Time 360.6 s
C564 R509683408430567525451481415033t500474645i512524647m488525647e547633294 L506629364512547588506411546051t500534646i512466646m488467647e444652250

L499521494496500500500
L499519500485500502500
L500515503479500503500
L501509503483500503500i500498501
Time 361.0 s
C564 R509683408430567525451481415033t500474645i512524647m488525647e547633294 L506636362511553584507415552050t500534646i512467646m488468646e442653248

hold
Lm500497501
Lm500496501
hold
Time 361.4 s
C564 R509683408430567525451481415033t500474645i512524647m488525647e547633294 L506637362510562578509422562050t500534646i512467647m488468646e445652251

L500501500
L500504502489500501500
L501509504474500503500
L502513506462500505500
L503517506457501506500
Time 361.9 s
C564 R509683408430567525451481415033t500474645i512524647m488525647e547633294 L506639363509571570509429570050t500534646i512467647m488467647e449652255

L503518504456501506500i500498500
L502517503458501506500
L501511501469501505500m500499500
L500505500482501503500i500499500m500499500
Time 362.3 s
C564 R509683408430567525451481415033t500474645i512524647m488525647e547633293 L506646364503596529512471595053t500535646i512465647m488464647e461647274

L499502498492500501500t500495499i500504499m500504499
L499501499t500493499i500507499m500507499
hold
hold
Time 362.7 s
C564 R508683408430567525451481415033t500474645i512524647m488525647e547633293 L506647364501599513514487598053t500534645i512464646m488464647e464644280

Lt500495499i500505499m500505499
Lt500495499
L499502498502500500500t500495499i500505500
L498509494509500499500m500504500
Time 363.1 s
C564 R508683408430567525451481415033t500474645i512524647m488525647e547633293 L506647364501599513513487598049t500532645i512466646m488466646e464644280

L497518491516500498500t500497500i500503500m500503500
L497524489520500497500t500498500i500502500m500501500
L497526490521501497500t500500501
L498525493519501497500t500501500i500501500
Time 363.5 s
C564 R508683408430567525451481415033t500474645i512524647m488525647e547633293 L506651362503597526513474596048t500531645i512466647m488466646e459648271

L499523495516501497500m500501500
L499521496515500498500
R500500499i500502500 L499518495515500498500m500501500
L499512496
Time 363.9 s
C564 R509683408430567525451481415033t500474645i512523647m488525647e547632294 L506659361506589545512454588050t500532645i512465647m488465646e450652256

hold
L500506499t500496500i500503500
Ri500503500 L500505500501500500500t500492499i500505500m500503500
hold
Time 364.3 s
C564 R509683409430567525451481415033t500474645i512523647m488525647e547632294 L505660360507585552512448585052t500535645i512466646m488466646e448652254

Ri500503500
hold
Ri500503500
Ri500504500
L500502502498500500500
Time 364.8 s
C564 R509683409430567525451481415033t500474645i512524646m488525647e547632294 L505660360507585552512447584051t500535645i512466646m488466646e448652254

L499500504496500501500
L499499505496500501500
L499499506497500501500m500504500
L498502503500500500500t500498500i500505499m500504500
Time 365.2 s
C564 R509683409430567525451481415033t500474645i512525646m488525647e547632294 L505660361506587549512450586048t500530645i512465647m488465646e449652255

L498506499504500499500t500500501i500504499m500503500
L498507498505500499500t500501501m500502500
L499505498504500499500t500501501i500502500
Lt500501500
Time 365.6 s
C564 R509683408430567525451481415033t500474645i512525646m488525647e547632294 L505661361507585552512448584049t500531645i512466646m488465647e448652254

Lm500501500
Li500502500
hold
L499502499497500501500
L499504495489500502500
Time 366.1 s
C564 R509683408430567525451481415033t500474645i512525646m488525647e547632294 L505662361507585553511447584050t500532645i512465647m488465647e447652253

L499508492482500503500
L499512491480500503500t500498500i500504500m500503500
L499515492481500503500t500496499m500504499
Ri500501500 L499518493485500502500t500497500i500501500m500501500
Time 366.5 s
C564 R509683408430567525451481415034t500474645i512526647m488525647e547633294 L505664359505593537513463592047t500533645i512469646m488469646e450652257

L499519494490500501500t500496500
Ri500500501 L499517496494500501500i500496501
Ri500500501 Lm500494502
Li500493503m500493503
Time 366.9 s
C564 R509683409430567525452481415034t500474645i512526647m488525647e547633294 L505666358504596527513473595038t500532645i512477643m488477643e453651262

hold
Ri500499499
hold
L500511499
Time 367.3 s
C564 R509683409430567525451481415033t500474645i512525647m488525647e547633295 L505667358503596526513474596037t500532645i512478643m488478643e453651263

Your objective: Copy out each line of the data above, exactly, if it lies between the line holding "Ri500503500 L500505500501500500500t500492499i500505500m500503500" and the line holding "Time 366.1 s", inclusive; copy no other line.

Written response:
Ri500503500 L500505500501500500500t500492499i500505500m500503500
hold
Time 364.3 s
C564 R509683409430567525451481415033t500474645i512523647m488525647e547632294 L505660360507585552512448585052t500535645i512466646m488466646e448652254

Ri500503500
hold
Ri500503500
Ri500504500
L500502502498500500500
Time 364.8 s
C564 R509683409430567525451481415033t500474645i512524646m488525647e547632294 L505660360507585552512447584051t500535645i512466646m488466646e448652254

L499500504496500501500
L499499505496500501500
L499499506497500501500m500504500
L498502503500500500500t500498500i500505499m500504500
Time 365.2 s
C564 R509683409430567525451481415033t500474645i512525646m488525647e547632294 L505660361506587549512450586048t500530645i512465647m488465646e449652255

L498506499504500499500t500500501i500504499m500503500
L498507498505500499500t500501501m500502500
L499505498504500499500t500501501i500502500
Lt500501500
Time 365.6 s
C564 R509683408430567525451481415033t500474645i512525646m488525647e547632294 L505661361507585552512448584049t500531645i512466646m488465647e448652254

Lm500501500
Li500502500
hold
L499502499497500501500
L499504495489500502500
Time 366.1 s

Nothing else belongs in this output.